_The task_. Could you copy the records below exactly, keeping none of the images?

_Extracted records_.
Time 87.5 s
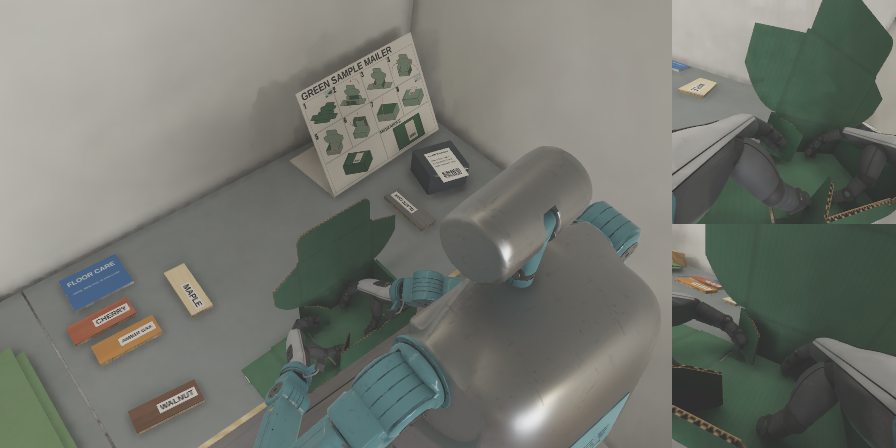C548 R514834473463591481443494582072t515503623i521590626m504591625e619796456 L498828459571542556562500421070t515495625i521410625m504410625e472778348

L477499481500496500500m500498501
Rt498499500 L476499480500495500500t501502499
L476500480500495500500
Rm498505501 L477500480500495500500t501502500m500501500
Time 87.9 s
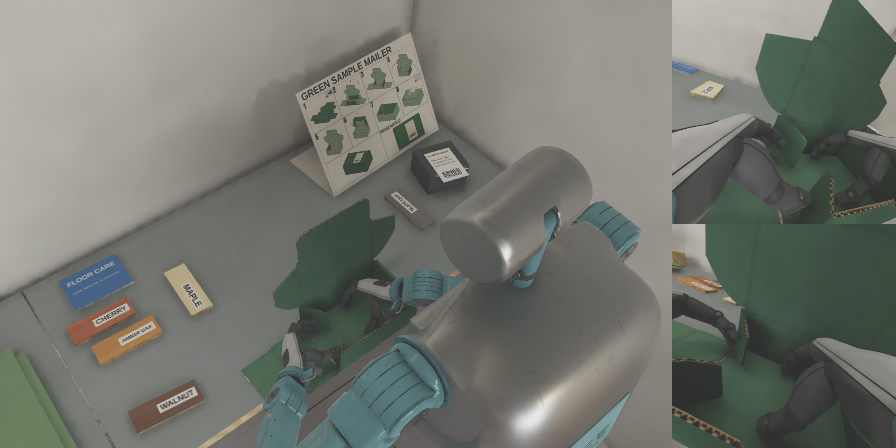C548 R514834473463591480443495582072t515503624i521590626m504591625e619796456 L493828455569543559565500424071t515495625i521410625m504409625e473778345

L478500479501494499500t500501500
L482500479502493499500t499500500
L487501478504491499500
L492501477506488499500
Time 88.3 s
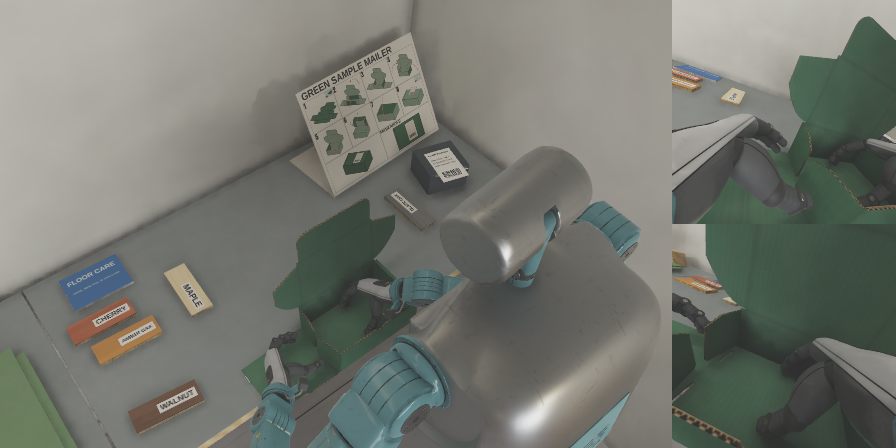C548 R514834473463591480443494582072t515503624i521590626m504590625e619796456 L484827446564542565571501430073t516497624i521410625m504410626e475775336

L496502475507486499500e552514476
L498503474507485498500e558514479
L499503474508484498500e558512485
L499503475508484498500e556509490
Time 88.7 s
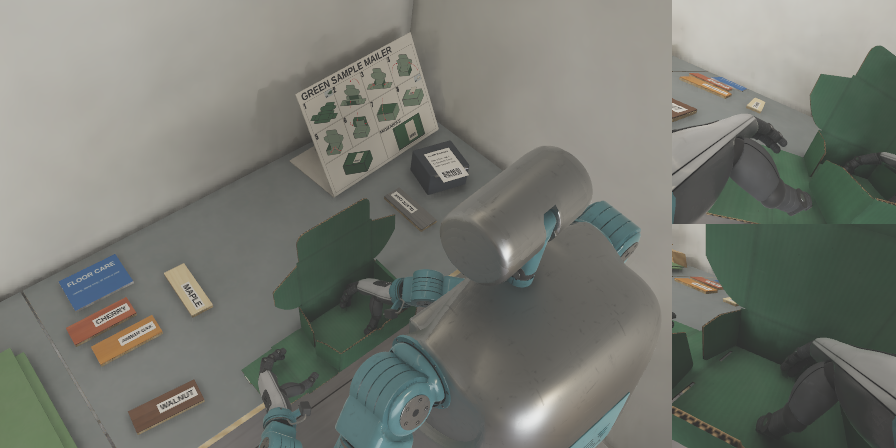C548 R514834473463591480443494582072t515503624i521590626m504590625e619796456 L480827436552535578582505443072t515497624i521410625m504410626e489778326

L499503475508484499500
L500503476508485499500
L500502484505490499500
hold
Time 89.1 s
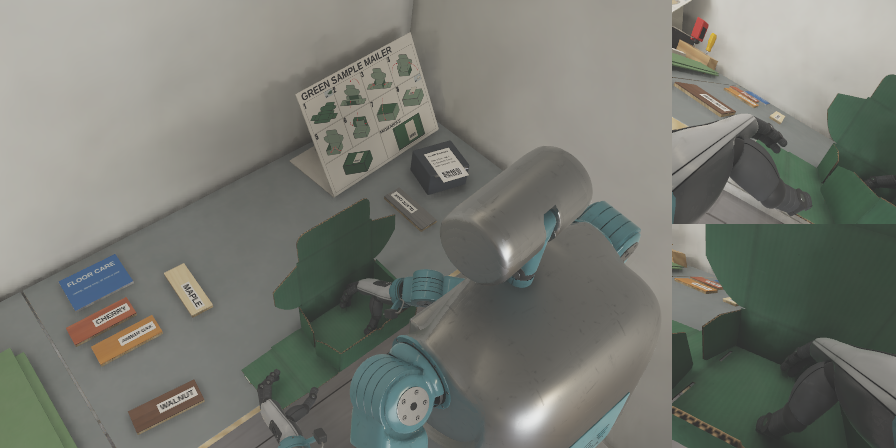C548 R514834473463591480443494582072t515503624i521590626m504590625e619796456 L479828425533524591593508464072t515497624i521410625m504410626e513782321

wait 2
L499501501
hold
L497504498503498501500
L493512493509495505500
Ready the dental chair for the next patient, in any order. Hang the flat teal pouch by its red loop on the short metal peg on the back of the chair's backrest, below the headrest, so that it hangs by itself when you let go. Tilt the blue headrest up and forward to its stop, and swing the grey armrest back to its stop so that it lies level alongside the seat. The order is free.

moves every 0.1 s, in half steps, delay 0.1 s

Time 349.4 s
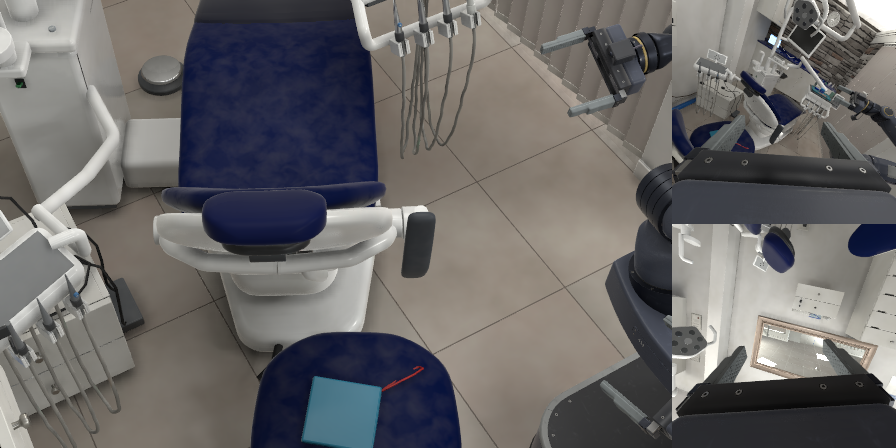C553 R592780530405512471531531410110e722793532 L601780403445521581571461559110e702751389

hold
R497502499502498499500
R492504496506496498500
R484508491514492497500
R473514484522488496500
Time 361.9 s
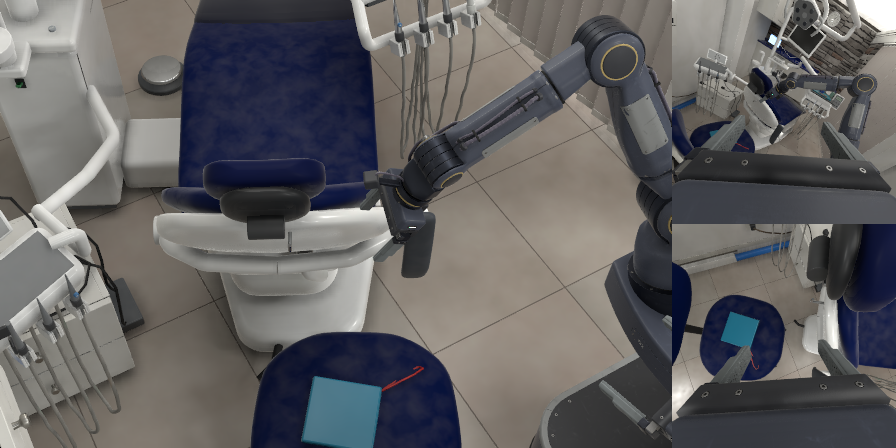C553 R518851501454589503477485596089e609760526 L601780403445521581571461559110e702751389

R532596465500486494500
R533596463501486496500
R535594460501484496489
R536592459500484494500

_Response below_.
Time 87.5 s
C548 R514834473463591481443494582072t515503623i521590626m504591625e619796456 L498828459571542556562500421070t515495625i521410625m504410625e472778348

L477499481500496500500m500498501
Rt498499500 L476499480500495500500t501502499
L476500480500495500500
Rm498505501 L477500480500495500500t501502500m500501500
Time 87.9 s
C548 R514834473463591480443495582072t515503624i521590626m504591625e619796456 L493828455569543559565500424071t515495625i521410625m504409625e473778345

L478500479501494499500t500501500
L482500479502493499500t499500500
L487501478504491499500
L492501477506488499500
Time 88.3 s
C548 R514834473463591480443494582072t515503624i521590626m504590625e619796456 L484827446564542565571501430073t516497624i521410625m504410626e475775336

L496502475507486499500e552514476
L498503474507485498500e558514479
L499503474508484498500e558512485
L499503475508484498500e556509490
Time 88.7 s
C548 R514834473463591480443494582072t515503624i521590626m504590625e619796456 L480827436552535578582505443072t515497624i521410625m504410626e489778326

L499503475508484499500
L500503476508485499500
L500502484505490499500
hold
Time 89.1 s
C548 R514834473463591480443494582072t515503624i521590626m504590625e619796456 L479828425533524591593508464072t515497624i521410625m504410626e513782321

wait 2
L499501501
hold
L497504498503498501500
L493512493509495505500
Ready the dental chair for the next patient, in any order. Hang the flat teal pouch by its red loop on the short metal peg on the back of the chair's backrest, below the headrest, so that it hangs by itself when you let go. Tilt the blue headrest up and forward to its stop, and swing the grey armrest back to its stop so that it lies level alongside the seat. The order is free.

moves every 0.1 s, in half steps, delay 0.1 s

Time 349.4 s
C553 R592780530405512471531531410110e722793532 L601780403445521581571461559110e702751389

hold
R497502499502498499500
R492504496506496498500
R484508491514492497500
R473514484522488496500
Time 361.9 s
C553 R518851501454589503477485596089e609760526 L601780403445521581571461559110e702751389

R532596465500486494500
R533596463501486496500
R535594460501484496489
R536592459500484494500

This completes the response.